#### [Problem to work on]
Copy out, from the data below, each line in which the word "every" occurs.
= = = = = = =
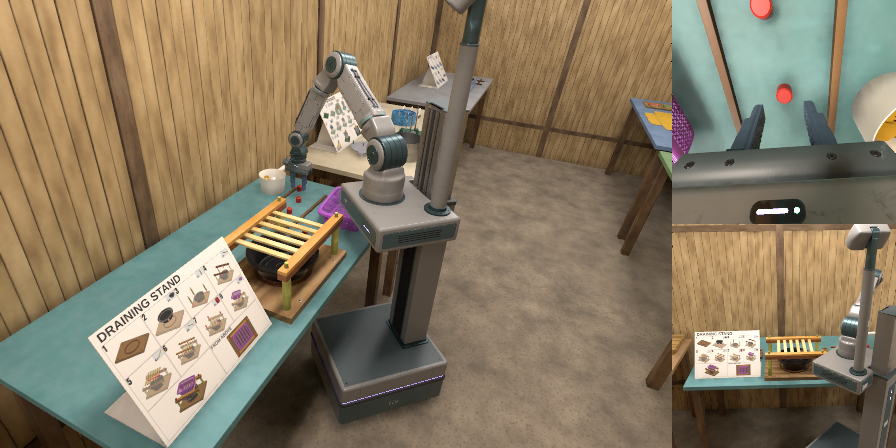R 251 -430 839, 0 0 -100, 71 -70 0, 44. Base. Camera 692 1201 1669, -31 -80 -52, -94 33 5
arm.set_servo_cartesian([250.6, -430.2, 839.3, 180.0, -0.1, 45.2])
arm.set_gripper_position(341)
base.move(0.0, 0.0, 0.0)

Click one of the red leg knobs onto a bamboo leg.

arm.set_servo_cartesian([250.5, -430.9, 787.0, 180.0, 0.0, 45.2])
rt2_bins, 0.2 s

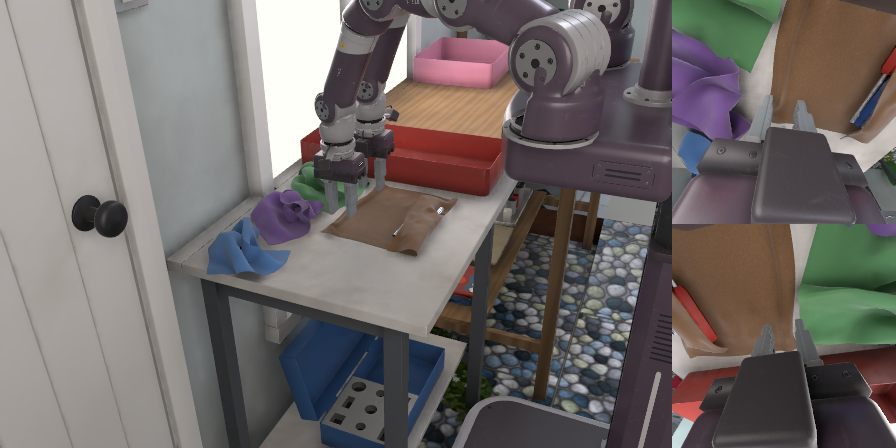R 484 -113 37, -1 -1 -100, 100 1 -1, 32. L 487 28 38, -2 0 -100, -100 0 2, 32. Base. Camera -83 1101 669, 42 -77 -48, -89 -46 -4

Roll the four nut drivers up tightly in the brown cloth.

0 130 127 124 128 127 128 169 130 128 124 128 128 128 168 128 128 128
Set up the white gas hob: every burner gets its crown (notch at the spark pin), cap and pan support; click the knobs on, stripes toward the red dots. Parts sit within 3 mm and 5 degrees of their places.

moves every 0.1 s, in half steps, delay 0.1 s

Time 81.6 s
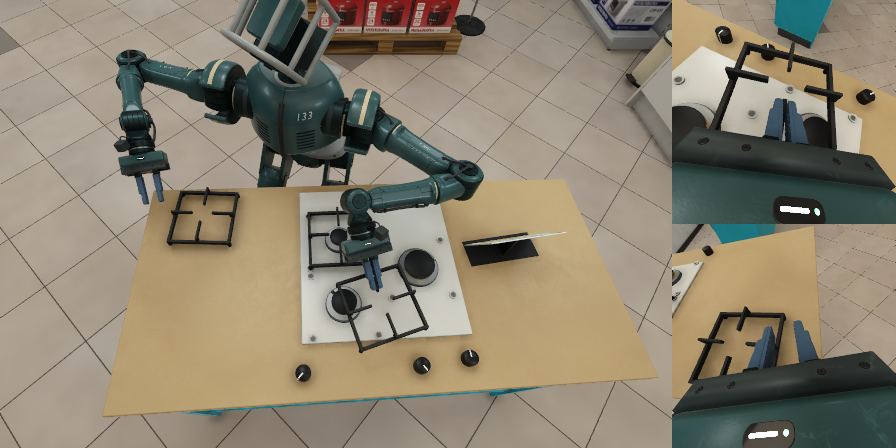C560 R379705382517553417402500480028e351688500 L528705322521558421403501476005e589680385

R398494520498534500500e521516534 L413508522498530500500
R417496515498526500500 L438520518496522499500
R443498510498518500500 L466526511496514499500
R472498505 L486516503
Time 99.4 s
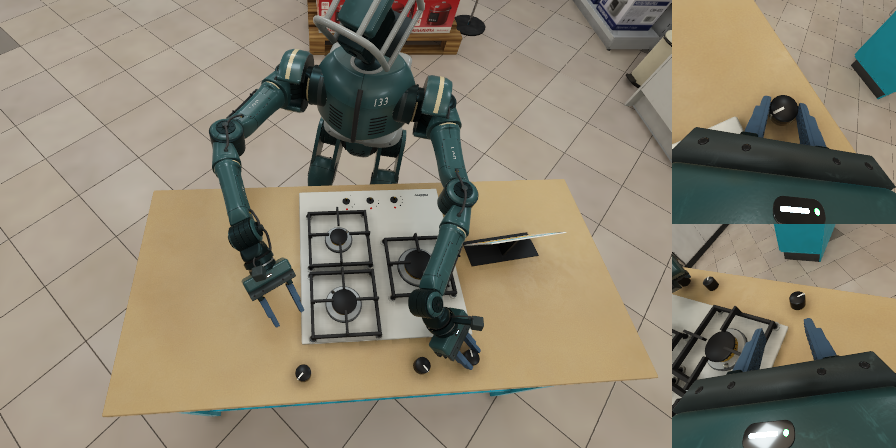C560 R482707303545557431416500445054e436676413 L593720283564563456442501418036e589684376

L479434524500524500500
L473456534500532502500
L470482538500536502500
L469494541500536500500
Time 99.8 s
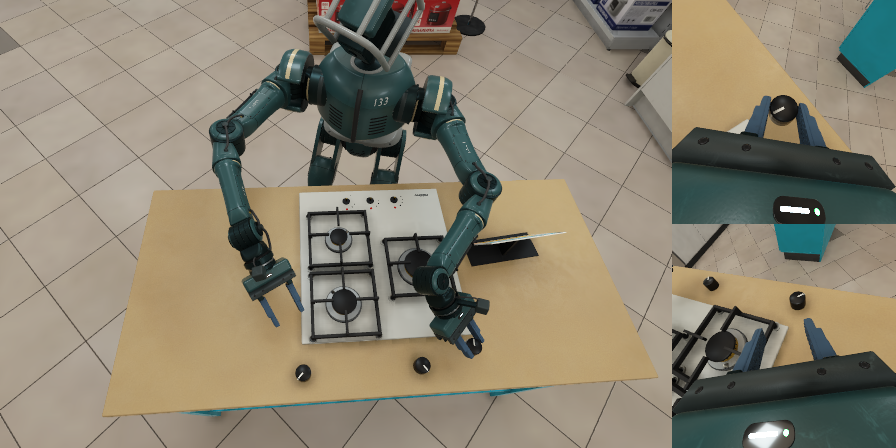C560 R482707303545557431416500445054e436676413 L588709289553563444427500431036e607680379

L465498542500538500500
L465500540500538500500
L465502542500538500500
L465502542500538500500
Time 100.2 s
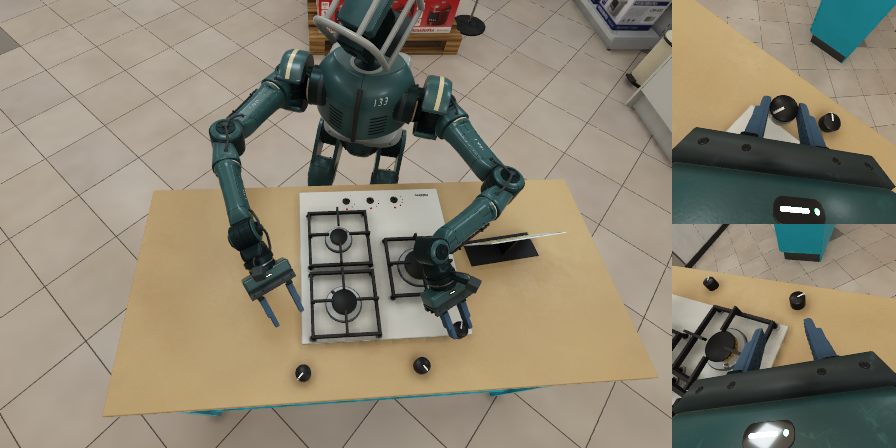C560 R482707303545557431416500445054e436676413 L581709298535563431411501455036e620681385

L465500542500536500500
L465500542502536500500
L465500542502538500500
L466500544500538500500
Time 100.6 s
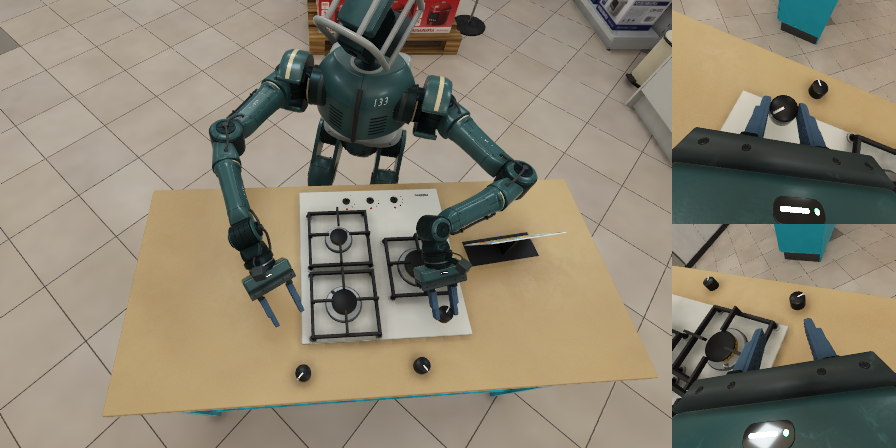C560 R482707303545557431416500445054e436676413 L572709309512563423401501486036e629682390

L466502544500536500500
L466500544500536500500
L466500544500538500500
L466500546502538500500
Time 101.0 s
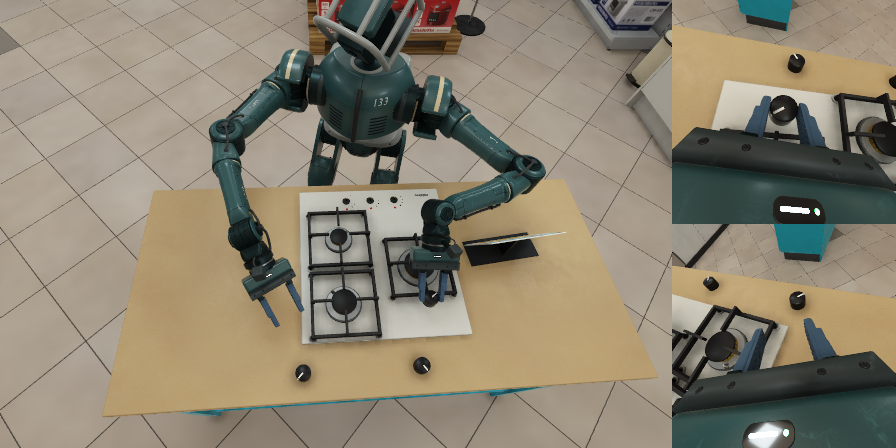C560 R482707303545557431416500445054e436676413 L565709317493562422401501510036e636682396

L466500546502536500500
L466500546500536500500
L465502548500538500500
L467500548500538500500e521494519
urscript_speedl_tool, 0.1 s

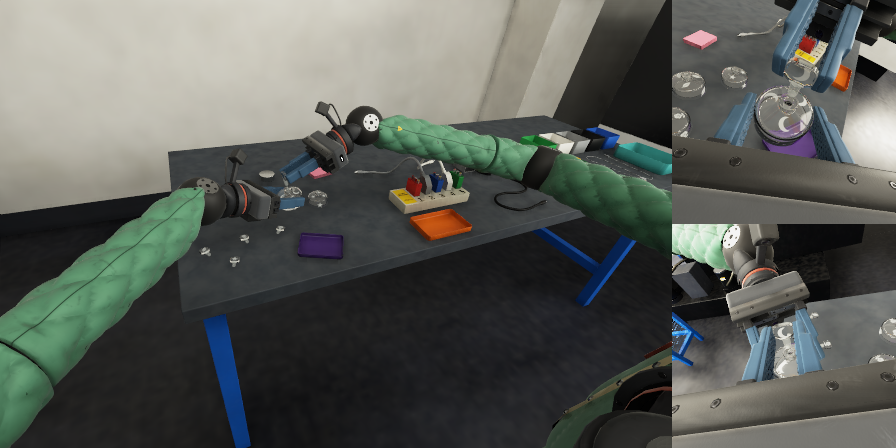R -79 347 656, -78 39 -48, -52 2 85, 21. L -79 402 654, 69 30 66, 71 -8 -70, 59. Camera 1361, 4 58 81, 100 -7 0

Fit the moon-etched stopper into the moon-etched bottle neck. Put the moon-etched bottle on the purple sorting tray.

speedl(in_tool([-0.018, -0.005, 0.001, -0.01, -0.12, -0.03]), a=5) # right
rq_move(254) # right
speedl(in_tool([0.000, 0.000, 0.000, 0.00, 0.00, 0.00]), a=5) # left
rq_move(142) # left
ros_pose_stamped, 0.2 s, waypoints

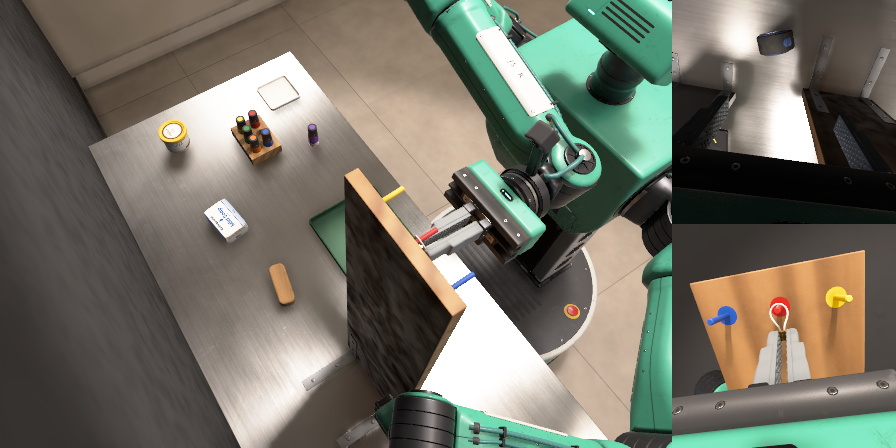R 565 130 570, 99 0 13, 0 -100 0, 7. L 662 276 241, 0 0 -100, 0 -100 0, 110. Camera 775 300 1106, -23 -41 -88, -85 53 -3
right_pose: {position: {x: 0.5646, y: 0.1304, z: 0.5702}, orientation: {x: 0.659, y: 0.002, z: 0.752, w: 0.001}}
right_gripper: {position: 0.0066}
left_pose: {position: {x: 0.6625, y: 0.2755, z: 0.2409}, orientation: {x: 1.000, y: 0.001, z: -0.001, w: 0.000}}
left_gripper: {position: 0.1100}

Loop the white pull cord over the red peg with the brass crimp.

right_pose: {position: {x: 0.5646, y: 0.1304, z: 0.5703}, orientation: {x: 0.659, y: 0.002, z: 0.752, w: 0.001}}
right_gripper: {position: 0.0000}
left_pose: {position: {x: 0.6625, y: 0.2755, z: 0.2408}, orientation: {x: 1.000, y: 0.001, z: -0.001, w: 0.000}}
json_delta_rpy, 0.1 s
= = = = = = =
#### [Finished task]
Set up the white gas hob: every burner gets its crown (notch at the spark pin), cap and pan support; click the knobs on, stripes toward the red dots. Parts sit within 3 mm and 5 degrees of their places.
moves every 0.1 s, in half steps, delay 0.1 s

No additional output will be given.